Doors closing. Please stand clear. … L18
L18 – I think this is a very clever three-way closure – closure in the train announcement, closure in what she is saying in her mind-dialogue (L13), and closure to the poem.

Melinda Smith 2013


I love the duality of the interplay between a passenger waiting for a train and the station announcements on the train service. And who has not been in a similar situation. Expecting a train to arrive on time only to be thwarted by continual delay. Well, what do you do while you are waiting … talk with others, go for coffee, look at the station Ads, play with your mobile or just stand in thought … and what you think at the time may not always be poetic if annoyed at having to wait!

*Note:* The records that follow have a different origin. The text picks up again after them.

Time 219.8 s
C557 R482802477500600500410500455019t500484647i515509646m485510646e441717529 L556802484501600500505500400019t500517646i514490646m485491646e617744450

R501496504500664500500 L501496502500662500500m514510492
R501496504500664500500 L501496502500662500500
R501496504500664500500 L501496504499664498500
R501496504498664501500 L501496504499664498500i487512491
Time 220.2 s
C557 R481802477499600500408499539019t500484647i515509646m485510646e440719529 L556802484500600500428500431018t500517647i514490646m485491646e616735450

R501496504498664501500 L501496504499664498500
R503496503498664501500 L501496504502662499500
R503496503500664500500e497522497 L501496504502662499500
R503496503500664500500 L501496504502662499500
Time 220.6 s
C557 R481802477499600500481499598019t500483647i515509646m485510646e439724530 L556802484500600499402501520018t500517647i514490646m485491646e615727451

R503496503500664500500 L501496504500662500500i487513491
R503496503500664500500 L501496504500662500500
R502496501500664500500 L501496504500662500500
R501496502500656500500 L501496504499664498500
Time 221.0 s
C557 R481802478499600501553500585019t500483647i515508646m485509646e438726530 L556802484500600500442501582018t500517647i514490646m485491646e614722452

In the publication there are gaps of blank lines between lines. I think this is intentional to highlight the waiting situation experienced on the station. In other poems of this nature it is common to differentiate voices using italics or changes in font. By not doing this it adds to the mystery of the station environment and it leaves the poem open to different interpretation. The last line also adds some mystery in that we don’t actually know if this is her train and she is about to enter. But does this really matter? A good poem should always make the reader think.

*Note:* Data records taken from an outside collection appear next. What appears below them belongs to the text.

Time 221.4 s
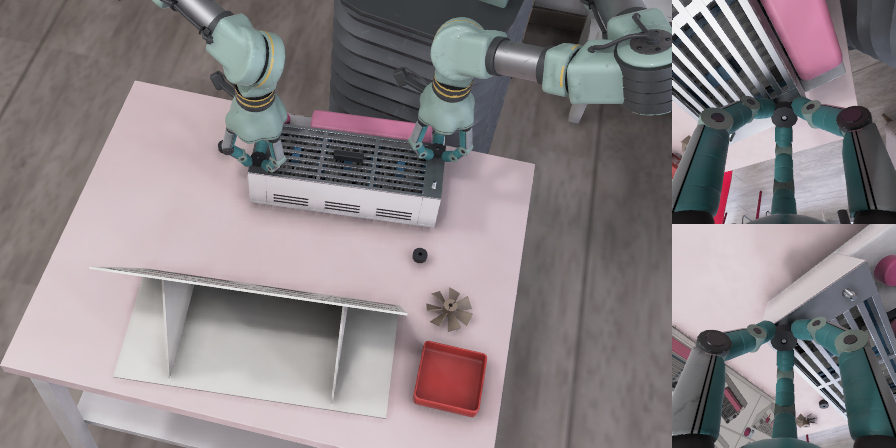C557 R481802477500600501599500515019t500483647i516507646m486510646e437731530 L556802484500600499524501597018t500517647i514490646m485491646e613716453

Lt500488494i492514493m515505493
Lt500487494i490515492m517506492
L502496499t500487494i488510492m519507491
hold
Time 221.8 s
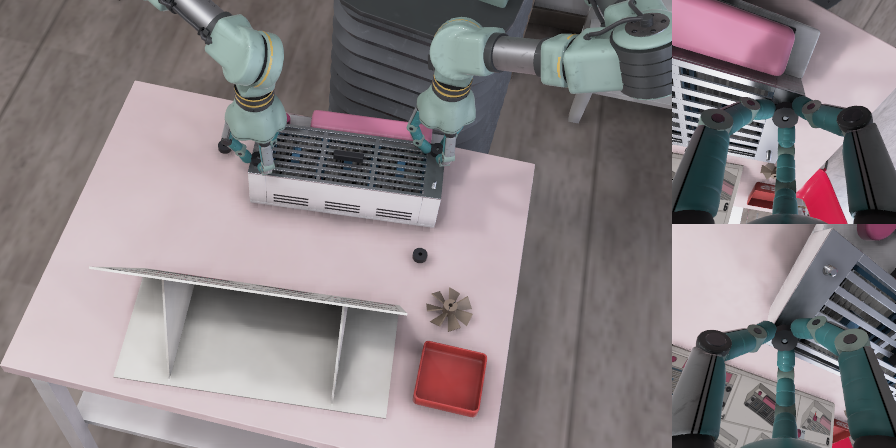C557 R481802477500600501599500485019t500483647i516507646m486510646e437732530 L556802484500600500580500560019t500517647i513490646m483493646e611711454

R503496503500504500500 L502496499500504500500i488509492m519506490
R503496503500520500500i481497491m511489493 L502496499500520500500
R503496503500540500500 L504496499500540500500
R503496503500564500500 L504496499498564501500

In that regard others that have reviewed this poem have commented that the poem is a ‘memento mori’  poem – a reminder of death and mortality ‘Passengers are reminded’. Life being a journey. And that we try to fill our mind with other things to avoid thinking about death. This is the reason there are lines with incidental ‘noise’ and why the penultimate line is ‘my mind is still not full enough’ – seeing the waiting woman as one who does not want to think about death and the death of the person. But the final line makes it clear that there is no avoiding the inevitable separation – with every death the doors close and the rest of us just have to stand clear.

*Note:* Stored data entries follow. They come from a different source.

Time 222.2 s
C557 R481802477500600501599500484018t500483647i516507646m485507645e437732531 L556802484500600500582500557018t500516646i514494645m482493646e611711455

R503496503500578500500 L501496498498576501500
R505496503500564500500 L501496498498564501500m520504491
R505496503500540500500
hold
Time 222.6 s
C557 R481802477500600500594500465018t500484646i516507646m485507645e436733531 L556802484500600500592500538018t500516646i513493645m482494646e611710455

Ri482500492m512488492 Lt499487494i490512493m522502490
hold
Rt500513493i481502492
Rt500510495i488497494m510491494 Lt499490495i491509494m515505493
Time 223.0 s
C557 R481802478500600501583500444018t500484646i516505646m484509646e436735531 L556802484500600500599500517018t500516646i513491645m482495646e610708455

I must admit I had not thought of the poem in that light concentrating my focus on her need to be at the funeral and perhaps not being able to say her final good-bye in the company with friends.  But taking this direction it is certainly not her actual train that is moving off and the woman continues to wait – whether or not thinking of her own mortality in the meantime.

A wonderful thought provoking poem to include as the first poem in Melinda’s book.